Before anyone pops champagne, some important caveats. This was a Phase 1 study with only 27 patients evaluated for efficacy at the recommended dose. That's a promising signal, not a proof of concept in the way a large randomized trial would be. Small studies can look great and then disappoint when tested more broadly.
The safety profile, at least, is encouraging. Among 40 patients at the recommended dose, no one experienced grade 4 or 5 side effects (the most severe categories). Grade 3 treatment-related adverse events hit 13% of patients, mostly diarrhea and anemia. Only 5% had to stop treatment entirely. Nausea (43%), vomiting (33%), and diarrhea (30%) were the most common complaints; unpleasant, but manageable compared to chemotherapy's typical toll.
Revolution Medicines already secured FDA Breakthrough Therapy designation in January 2026, which essentially puts the drug in the express lane for regulatory review. The company plans to launch a Phase 3 trial called Rasolve-308 in the first half of this year, testing zoldonrasib in combination therapy for first-line KRAS G12D lung cancer.
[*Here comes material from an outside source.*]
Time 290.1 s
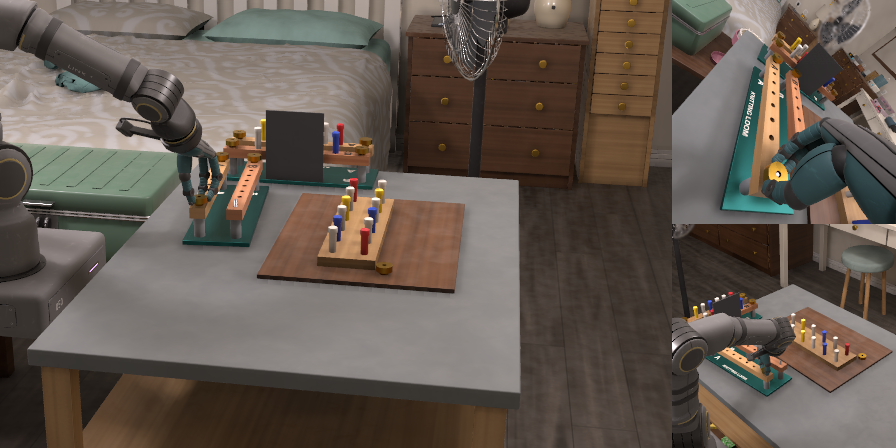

That pivot to first-line treatment is ambitious. Rather than waiting to treat patients after chemotherapy fails, Revolution wants zoldonrasib in the mix from the start. If the Phase 3 data hold up, the path to accelerated approval looks plausible.
They're not alone in this race, either. Incyte, HengRui, and Astellas all have KRAS G12D programs advancing toward or already in Phase 3 trials, with varying mechanisms and tumor types. But Revolution has the most mature clinical data and the clearest regulatory runway.
For 40 years, KRAS was the white whale of oncology: everyone knew it mattered, and nobody could catch it. The first G12C drugs cracked the door open a few years ago. Zoldonrasib is kicking it wider.
If these results hold in larger trials, they won't just help lung cancer patients with one specific mutation. They'll validate a whole new approach to drugging proteins that the field had written off as impossible. And in biotech, proving something can be done is often the hardest part. Everything after that is engineering.